Lediglich der Software-Bereich sorgte 2012 für etwas Umsatzwachstum. Beim Gewinn konnte IBM derweil gut zulegen.
International Business Machines (IBM) ist vor über hundert Jahren mit Hardware gross geworden, doch der einzige Unternehmensbereich des IT-Riesen, der im vergangenen Jahr und im Schlussquartal für Wachstum sorgte, ist Software. Im soeben abgeschlossenen Dreimonatsabschnitt wuchsen die Software-Umsätze um über 3 Prozent auf 7,9 Milliarden Dollar. Das Lotus-Geschäft wuchs um 9 Prozent, jenes mit Tivoli um 4 Prozent.
In allen anderen Segmenten schrumpft der Umsatz mehr oder weniger leicht. Negativ fällt vor allem auf, dass das Service-Geschäft im Q4 und im Gesamtjahr rückläufig war. Gesamthaft stagniert der Umsatz im vierten Quartal bei 29,3 Milliarden Dollar. Im ganzen 2012 sank der Umsatz um 2,3 Prozent auf 104,5 Milliarden Dollar.
Rekordgewinn, aber...
Beim Gewinn sieht es hingegen besser aus. Diesen konnte IBM im vierten Quartal um 6,3 Prozent auf 5,8 Milliarden Dollar steigern. Im gesamten Jahr wuchs er im Vergleich zu 2011 um 4,7 Prozent auf 16,6 Milliarden Dollar. Die Gewinnsteigerung ist der Lohn dafür, dass IBM im letzten Jahrzehnt aus weniger profitablen Geschäften wie jenem mit PCs ausgestiegen ist und in höhermargige Bereiche wie eben Software investiert hat.

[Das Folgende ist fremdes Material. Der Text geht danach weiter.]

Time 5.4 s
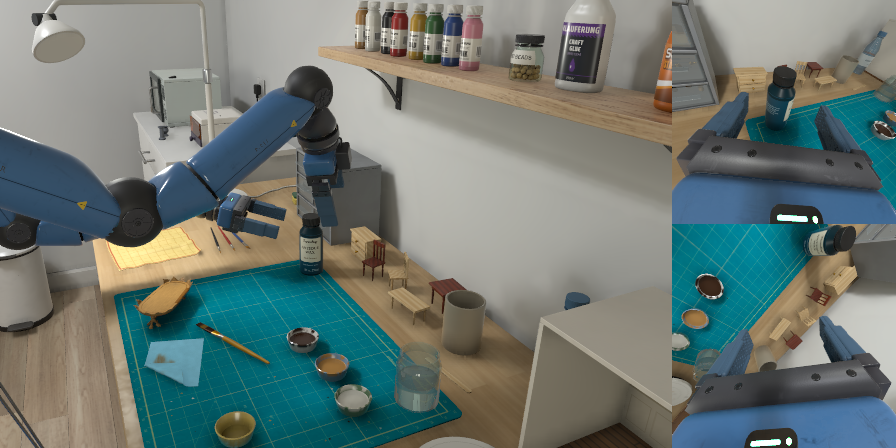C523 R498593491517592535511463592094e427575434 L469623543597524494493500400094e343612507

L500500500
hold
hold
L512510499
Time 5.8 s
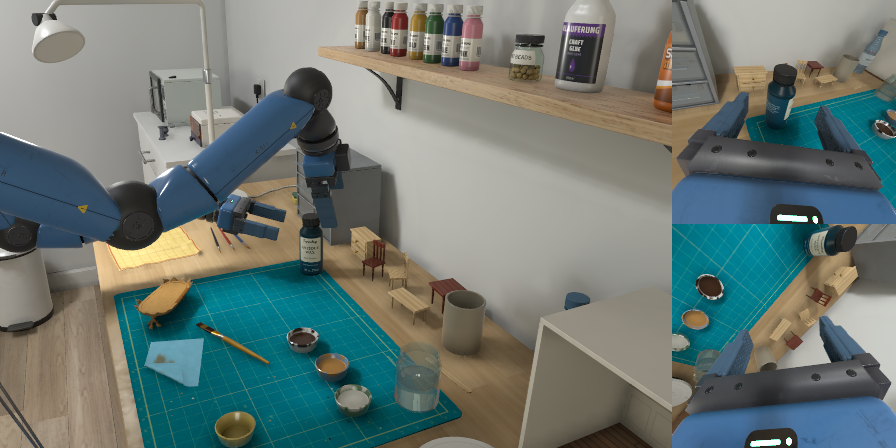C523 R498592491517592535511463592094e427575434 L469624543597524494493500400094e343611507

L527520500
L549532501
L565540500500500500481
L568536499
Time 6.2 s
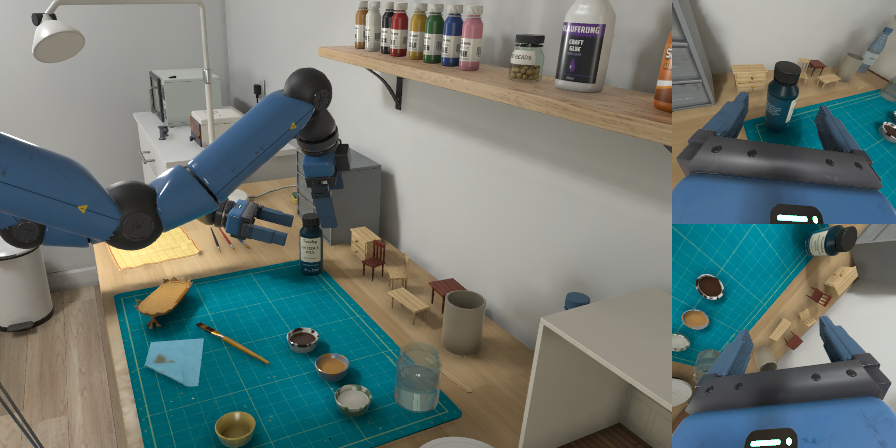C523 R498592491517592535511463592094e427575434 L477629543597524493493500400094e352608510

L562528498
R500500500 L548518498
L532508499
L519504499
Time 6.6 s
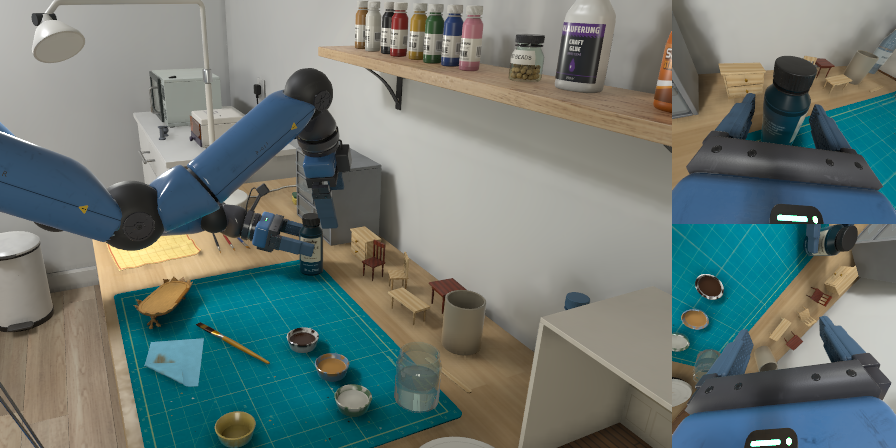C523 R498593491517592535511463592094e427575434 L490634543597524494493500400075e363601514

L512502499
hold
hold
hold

Der Rekordgewinn 2012 täuscht aber nicht darüber hinweg, dass IBM in den vergangenen Quartalen grosse Mühe hatte, den Umsatz zu steigern. CEO Ginni Rometty hat denn auch in einem Statement darauf hingewiesen, dass IBM verschiedene Wachstumsbereiche eruiert habe. Dazu zählen Mobile Technology, Social Media Software für Firmen sowie Security. Ausserdem konzentriert sich IBM stark auf Wachstumsländer wie Brasilien, Russland, Indien und China. (mim)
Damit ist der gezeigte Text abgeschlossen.